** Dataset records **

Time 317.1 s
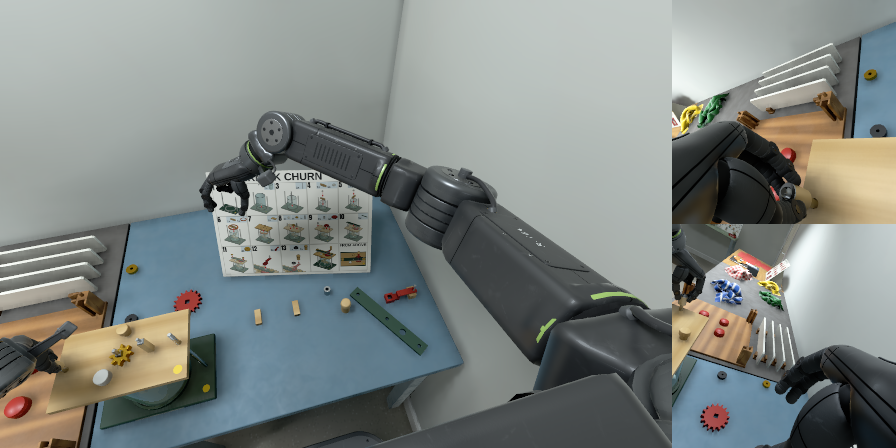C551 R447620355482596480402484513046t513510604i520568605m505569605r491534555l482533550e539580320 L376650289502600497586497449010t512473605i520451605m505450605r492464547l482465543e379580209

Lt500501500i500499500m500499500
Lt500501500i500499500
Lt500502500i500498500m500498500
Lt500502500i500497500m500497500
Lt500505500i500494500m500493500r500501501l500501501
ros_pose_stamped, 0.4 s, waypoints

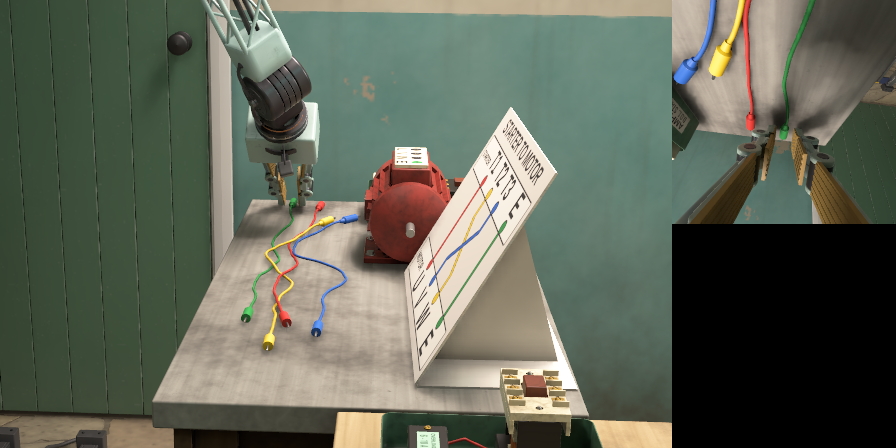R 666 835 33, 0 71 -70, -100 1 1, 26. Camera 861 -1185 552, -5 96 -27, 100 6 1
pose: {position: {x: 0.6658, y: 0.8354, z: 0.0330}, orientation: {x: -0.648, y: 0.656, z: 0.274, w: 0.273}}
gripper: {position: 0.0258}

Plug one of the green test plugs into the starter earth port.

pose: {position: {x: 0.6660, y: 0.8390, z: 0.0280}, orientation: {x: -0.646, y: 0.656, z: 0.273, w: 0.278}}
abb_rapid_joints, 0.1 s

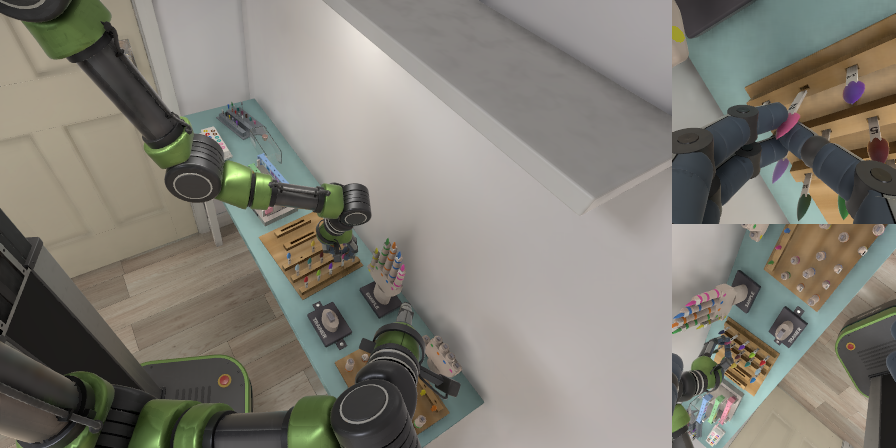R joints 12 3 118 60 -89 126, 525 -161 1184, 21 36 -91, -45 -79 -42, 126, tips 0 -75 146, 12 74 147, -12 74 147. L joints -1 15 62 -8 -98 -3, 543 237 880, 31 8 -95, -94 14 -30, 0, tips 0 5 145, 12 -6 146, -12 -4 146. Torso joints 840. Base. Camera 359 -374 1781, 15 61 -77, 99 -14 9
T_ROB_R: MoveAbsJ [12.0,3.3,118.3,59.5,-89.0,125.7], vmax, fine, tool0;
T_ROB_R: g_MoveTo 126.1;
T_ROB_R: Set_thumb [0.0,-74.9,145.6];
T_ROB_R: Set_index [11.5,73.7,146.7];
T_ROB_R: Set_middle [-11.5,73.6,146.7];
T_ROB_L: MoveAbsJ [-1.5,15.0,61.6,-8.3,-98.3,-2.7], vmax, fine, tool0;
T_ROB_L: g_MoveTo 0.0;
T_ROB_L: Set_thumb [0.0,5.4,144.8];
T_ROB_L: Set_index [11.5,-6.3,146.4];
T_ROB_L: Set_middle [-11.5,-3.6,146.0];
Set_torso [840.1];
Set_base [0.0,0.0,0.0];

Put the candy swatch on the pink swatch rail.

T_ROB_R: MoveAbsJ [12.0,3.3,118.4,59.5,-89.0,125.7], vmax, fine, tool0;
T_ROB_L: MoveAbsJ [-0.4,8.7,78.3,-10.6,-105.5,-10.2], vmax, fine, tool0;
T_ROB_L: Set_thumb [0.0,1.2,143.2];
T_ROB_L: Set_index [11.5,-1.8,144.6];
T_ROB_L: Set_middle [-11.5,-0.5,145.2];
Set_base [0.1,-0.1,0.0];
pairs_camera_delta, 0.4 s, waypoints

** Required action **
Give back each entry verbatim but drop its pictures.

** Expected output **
Time 317.1 s
C551 R447620355482596480402484513046t513510604i520568605m505569605r491534555l482533550e539580320 L376650289502600497586497449010t512473605i520451605m505450605r492464547l482465543e379580209

Lt500501500i500499500m500499500
Lt500501500i500499500
Lt500502500i500498500m500498500
Lt500502500i500497500m500497500
Lt500505500i500494500m500493500r500501501l500501501
ros_pose_stamped, 0.4 s, waypoints

R 666 835 33, 0 71 -70, -100 1 1, 26. Camera 861 -1185 552, -5 96 -27, 100 6 1
pose: {position: {x: 0.6658, y: 0.8354, z: 0.0330}, orientation: {x: -0.648, y: 0.656, z: 0.274, w: 0.273}}
gripper: {position: 0.0258}

Plug one of the green test plugs into the starter earth port.

pose: {position: {x: 0.6660, y: 0.8390, z: 0.0280}, orientation: {x: -0.646, y: 0.656, z: 0.273, w: 0.278}}
abb_rapid_joints, 0.1 s

R joints 12 3 118 60 -89 126, 525 -161 1184, 21 36 -91, -45 -79 -42, 126, tips 0 -75 146, 12 74 147, -12 74 147. L joints -1 15 62 -8 -98 -3, 543 237 880, 31 8 -95, -94 14 -30, 0, tips 0 5 145, 12 -6 146, -12 -4 146. Torso joints 840. Base. Camera 359 -374 1781, 15 61 -77, 99 -14 9
T_ROB_R: MoveAbsJ [12.0,3.3,118.3,59.5,-89.0,125.7], vmax, fine, tool0;
T_ROB_R: g_MoveTo 126.1;
T_ROB_R: Set_thumb [0.0,-74.9,145.6];
T_ROB_R: Set_index [11.5,73.7,146.7];
T_ROB_R: Set_middle [-11.5,73.6,146.7];
T_ROB_L: MoveAbsJ [-1.5,15.0,61.6,-8.3,-98.3,-2.7], vmax, fine, tool0;
T_ROB_L: g_MoveTo 0.0;
T_ROB_L: Set_thumb [0.0,5.4,144.8];
T_ROB_L: Set_index [11.5,-6.3,146.4];
T_ROB_L: Set_middle [-11.5,-3.6,146.0];
Set_torso [840.1];
Set_base [0.0,0.0,0.0];

Put the candy swatch on the pink swatch rail.

T_ROB_R: MoveAbsJ [12.0,3.3,118.4,59.5,-89.0,125.7], vmax, fine, tool0;
T_ROB_L: MoveAbsJ [-0.4,8.7,78.3,-10.6,-105.5,-10.2], vmax, fine, tool0;
T_ROB_L: Set_thumb [0.0,1.2,143.2];
T_ROB_L: Set_index [11.5,-1.8,144.6];
T_ROB_L: Set_middle [-11.5,-0.5,145.2];
Set_base [0.1,-0.1,0.0];
pairs_camera_delta, 0.4 s, waypoints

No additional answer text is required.